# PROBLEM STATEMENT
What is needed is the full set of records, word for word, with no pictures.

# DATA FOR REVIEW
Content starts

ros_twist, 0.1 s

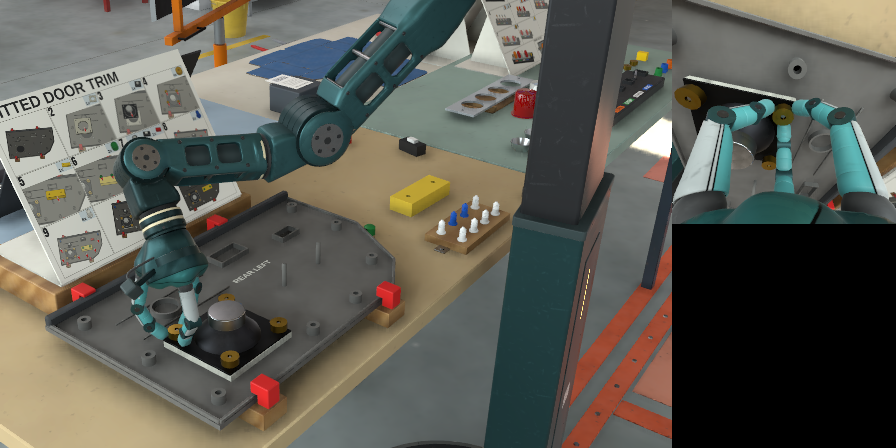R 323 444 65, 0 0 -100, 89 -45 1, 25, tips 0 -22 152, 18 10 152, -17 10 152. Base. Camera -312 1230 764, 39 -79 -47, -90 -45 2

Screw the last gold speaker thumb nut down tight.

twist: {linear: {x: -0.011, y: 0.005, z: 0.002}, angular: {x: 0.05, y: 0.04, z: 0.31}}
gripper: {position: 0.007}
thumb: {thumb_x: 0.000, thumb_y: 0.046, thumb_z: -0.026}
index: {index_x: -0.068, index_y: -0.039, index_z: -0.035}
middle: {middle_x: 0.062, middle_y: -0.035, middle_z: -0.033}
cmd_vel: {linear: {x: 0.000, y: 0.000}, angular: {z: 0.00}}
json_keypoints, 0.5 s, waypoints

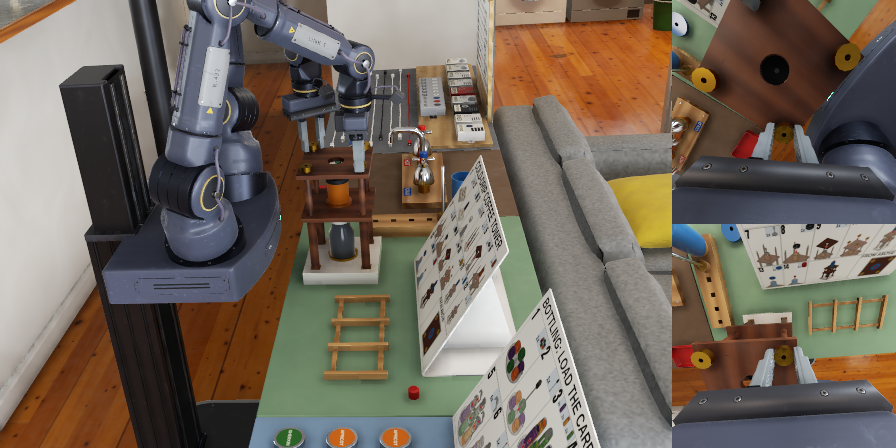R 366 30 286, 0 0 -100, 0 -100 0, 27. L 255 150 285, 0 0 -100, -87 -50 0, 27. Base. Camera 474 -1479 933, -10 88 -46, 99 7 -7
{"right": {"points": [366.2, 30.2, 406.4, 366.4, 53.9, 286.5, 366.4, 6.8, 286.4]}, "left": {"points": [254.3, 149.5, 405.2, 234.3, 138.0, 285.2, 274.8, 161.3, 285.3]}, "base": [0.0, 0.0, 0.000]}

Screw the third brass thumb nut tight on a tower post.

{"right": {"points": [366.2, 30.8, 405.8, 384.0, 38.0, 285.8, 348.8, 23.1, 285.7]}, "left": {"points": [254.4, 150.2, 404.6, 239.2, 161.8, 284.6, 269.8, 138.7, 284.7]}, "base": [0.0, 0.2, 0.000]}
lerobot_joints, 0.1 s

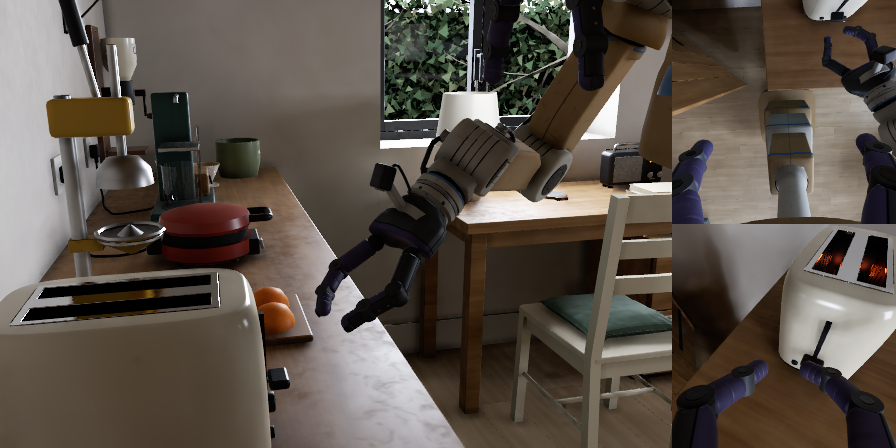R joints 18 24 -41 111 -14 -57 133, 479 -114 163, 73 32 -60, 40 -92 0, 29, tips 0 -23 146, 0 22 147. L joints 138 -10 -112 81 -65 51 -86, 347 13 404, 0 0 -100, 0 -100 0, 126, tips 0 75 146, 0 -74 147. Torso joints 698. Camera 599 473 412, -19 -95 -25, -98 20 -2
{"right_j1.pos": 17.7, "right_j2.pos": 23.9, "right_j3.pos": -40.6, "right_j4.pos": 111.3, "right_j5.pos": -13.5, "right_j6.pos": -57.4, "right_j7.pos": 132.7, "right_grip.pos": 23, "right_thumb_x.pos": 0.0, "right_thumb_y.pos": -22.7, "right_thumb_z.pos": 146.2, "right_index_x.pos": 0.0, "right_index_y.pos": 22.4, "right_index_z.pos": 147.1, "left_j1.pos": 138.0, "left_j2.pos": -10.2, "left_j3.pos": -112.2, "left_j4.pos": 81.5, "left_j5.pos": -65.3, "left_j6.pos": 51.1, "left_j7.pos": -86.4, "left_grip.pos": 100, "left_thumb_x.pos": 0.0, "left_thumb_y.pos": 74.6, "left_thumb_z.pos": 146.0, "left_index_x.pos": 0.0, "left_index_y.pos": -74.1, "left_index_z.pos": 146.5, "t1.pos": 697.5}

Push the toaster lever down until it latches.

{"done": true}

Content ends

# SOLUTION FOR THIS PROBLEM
ros_twist, 0.1 s

R 323 444 65, 0 0 -100, 89 -45 1, 25, tips 0 -22 152, 18 10 152, -17 10 152. Base. Camera -312 1230 764, 39 -79 -47, -90 -45 2

Screw the last gold speaker thumb nut down tight.

twist: {linear: {x: -0.011, y: 0.005, z: 0.002}, angular: {x: 0.05, y: 0.04, z: 0.31}}
gripper: {position: 0.007}
thumb: {thumb_x: 0.000, thumb_y: 0.046, thumb_z: -0.026}
index: {index_x: -0.068, index_y: -0.039, index_z: -0.035}
middle: {middle_x: 0.062, middle_y: -0.035, middle_z: -0.033}
cmd_vel: {linear: {x: 0.000, y: 0.000}, angular: {z: 0.00}}
json_keypoints, 0.5 s, waypoints

R 366 30 286, 0 0 -100, 0 -100 0, 27. L 255 150 285, 0 0 -100, -87 -50 0, 27. Base. Camera 474 -1479 933, -10 88 -46, 99 7 -7
{"right": {"points": [366.2, 30.2, 406.4, 366.4, 53.9, 286.5, 366.4, 6.8, 286.4]}, "left": {"points": [254.3, 149.5, 405.2, 234.3, 138.0, 285.2, 274.8, 161.3, 285.3]}, "base": [0.0, 0.0, 0.000]}

Screw the third brass thumb nut tight on a tower post.

{"right": {"points": [366.2, 30.8, 405.8, 384.0, 38.0, 285.8, 348.8, 23.1, 285.7]}, "left": {"points": [254.4, 150.2, 404.6, 239.2, 161.8, 284.6, 269.8, 138.7, 284.7]}, "base": [0.0, 0.2, 0.000]}
lerobot_joints, 0.1 s

R joints 18 24 -41 111 -14 -57 133, 479 -114 163, 73 32 -60, 40 -92 0, 29, tips 0 -23 146, 0 22 147. L joints 138 -10 -112 81 -65 51 -86, 347 13 404, 0 0 -100, 0 -100 0, 126, tips 0 75 146, 0 -74 147. Torso joints 698. Camera 599 473 412, -19 -95 -25, -98 20 -2
{"right_j1.pos": 17.7, "right_j2.pos": 23.9, "right_j3.pos": -40.6, "right_j4.pos": 111.3, "right_j5.pos": -13.5, "right_j6.pos": -57.4, "right_j7.pos": 132.7, "right_grip.pos": 23, "right_thumb_x.pos": 0.0, "right_thumb_y.pos": -22.7, "right_thumb_z.pos": 146.2, "right_index_x.pos": 0.0, "right_index_y.pos": 22.4, "right_index_z.pos": 147.1, "left_j1.pos": 138.0, "left_j2.pos": -10.2, "left_j3.pos": -112.2, "left_j4.pos": 81.5, "left_j5.pos": -65.3, "left_j6.pos": 51.1, "left_j7.pos": -86.4, "left_grip.pos": 100, "left_thumb_x.pos": 0.0, "left_thumb_y.pos": 74.6, "left_thumb_z.pos": 146.0, "left_index_x.pos": 0.0, "left_index_y.pos": -74.1, "left_index_z.pos": 146.5, "t1.pos": 697.5}

Push the toaster lever down until it latches.

{"done": true}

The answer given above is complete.